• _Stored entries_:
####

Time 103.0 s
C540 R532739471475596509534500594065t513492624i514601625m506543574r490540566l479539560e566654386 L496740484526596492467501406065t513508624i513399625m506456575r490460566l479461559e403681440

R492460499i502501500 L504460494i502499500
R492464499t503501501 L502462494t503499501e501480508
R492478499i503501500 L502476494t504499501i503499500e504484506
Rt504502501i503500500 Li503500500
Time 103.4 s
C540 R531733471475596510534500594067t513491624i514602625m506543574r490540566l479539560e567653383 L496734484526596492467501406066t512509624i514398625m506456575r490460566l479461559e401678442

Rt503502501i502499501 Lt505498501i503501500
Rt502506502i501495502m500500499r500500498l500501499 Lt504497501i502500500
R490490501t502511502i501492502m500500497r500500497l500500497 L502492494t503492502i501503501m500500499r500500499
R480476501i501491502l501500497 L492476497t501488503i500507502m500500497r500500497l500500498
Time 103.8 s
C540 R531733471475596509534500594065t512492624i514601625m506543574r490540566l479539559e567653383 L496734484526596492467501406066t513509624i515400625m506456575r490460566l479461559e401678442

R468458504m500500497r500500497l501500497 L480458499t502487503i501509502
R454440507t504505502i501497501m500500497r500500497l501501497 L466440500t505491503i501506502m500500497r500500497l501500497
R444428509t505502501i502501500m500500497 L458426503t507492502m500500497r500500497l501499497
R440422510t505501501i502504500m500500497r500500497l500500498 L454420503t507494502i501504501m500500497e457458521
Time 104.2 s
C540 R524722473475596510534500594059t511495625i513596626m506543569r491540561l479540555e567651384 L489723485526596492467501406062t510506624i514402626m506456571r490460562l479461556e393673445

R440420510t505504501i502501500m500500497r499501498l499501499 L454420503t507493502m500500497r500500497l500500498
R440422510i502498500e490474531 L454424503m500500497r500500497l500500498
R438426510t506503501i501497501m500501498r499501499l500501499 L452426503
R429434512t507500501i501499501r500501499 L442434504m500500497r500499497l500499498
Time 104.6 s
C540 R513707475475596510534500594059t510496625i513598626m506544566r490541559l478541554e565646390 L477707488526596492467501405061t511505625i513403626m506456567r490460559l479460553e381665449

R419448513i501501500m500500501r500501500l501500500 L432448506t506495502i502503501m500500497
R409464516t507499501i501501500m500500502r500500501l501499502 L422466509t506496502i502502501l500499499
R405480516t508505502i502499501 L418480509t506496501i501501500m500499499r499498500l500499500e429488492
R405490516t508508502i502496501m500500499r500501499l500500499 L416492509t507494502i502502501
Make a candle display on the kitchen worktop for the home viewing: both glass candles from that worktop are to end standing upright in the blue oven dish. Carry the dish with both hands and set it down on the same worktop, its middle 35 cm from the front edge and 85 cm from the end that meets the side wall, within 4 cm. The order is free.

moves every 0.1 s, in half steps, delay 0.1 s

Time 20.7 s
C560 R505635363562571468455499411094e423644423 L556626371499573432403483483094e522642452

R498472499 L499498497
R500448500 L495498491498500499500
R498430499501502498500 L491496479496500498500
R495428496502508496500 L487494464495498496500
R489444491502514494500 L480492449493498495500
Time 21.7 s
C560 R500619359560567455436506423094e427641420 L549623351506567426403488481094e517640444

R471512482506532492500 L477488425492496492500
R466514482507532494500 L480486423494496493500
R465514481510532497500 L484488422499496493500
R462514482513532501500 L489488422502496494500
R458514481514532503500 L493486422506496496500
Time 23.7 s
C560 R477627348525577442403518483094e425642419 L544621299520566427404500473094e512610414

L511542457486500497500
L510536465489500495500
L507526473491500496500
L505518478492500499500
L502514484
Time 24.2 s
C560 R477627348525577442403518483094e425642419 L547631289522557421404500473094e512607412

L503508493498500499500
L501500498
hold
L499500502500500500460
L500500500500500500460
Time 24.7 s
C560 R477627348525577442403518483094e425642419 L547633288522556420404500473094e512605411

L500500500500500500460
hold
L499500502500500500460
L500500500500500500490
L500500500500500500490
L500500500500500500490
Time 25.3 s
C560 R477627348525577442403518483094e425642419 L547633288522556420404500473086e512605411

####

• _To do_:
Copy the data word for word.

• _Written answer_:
Time 103.0 s
C540 R532739471475596509534500594065t513492624i514601625m506543574r490540566l479539560e566654386 L496740484526596492467501406065t513508624i513399625m506456575r490460566l479461559e403681440

R492460499i502501500 L504460494i502499500
R492464499t503501501 L502462494t503499501e501480508
R492478499i503501500 L502476494t504499501i503499500e504484506
Rt504502501i503500500 Li503500500
Time 103.4 s
C540 R531733471475596510534500594067t513491624i514602625m506543574r490540566l479539560e567653383 L496734484526596492467501406066t512509624i514398625m506456575r490460566l479461559e401678442

Rt503502501i502499501 Lt505498501i503501500
Rt502506502i501495502m500500499r500500498l500501499 Lt504497501i502500500
R490490501t502511502i501492502m500500497r500500497l500500497 L502492494t503492502i501503501m500500499r500500499
R480476501i501491502l501500497 L492476497t501488503i500507502m500500497r500500497l500500498
Time 103.8 s
C540 R531733471475596509534500594065t512492624i514601625m506543574r490540566l479539559e567653383 L496734484526596492467501406066t513509624i515400625m506456575r490460566l479461559e401678442

R468458504m500500497r500500497l501500497 L480458499t502487503i501509502
R454440507t504505502i501497501m500500497r500500497l501501497 L466440500t505491503i501506502m500500497r500500497l501500497
R444428509t505502501i502501500m500500497 L458426503t507492502m500500497r500500497l501499497
R440422510t505501501i502504500m500500497r500500497l500500498 L454420503t507494502i501504501m500500497e457458521
Time 104.2 s
C540 R524722473475596510534500594059t511495625i513596626m506543569r491540561l479540555e567651384 L489723485526596492467501406062t510506624i514402626m506456571r490460562l479461556e393673445

R440420510t505504501i502501500m500500497r499501498l499501499 L454420503t507493502m500500497r500500497l500500498
R440422510i502498500e490474531 L454424503m500500497r500500497l500500498
R438426510t506503501i501497501m500501498r499501499l500501499 L452426503
R429434512t507500501i501499501r500501499 L442434504m500500497r500499497l500499498
Time 104.6 s
C540 R513707475475596510534500594059t510496625i513598626m506544566r490541559l478541554e565646390 L477707488526596492467501405061t511505625i513403626m506456567r490460559l479460553e381665449

R419448513i501501500m500500501r500501500l501500500 L432448506t506495502i502503501m500500497
R409464516t507499501i501501500m500500502r500500501l501499502 L422466509t506496502i502502501l500499499
R405480516t508505502i502499501 L418480509t506496501i501501500m500499499r499498500l500499500e429488492
R405490516t508508502i502496501m500500499r500501499l500500499 L416492509t507494502i502502501
Make a candle display on the kitchen worktop for the home viewing: both glass candles from that worktop are to end standing upright in the blue oven dish. Carry the dish with both hands and set it down on the same worktop, its middle 35 cm from the front edge and 85 cm from the end that meets the side wall, within 4 cm. The order is free.

moves every 0.1 s, in half steps, delay 0.1 s

Time 20.7 s
C560 R505635363562571468455499411094e423644423 L556626371499573432403483483094e522642452

R498472499 L499498497
R500448500 L495498491498500499500
R498430499501502498500 L491496479496500498500
R495428496502508496500 L487494464495498496500
R489444491502514494500 L480492449493498495500
Time 21.7 s
C560 R500619359560567455436506423094e427641420 L549623351506567426403488481094e517640444

R471512482506532492500 L477488425492496492500
R466514482507532494500 L480486423494496493500
R465514481510532497500 L484488422499496493500
R462514482513532501500 L489488422502496494500
R458514481514532503500 L493486422506496496500
Time 23.7 s
C560 R477627348525577442403518483094e425642419 L544621299520566427404500473094e512610414

L511542457486500497500
L510536465489500495500
L507526473491500496500
L505518478492500499500
L502514484
Time 24.2 s
C560 R477627348525577442403518483094e425642419 L547631289522557421404500473094e512607412

L503508493498500499500
L501500498
hold
L499500502500500500460
L500500500500500500460
Time 24.7 s
C560 R477627348525577442403518483094e425642419 L547633288522556420404500473094e512605411

L500500500500500500460
hold
L499500502500500500460
L500500500500500500490
L500500500500500500490
L500500500500500500490
Time 25.3 s
C560 R477627348525577442403518483094e425642419 L547633288522556420404500473086e512605411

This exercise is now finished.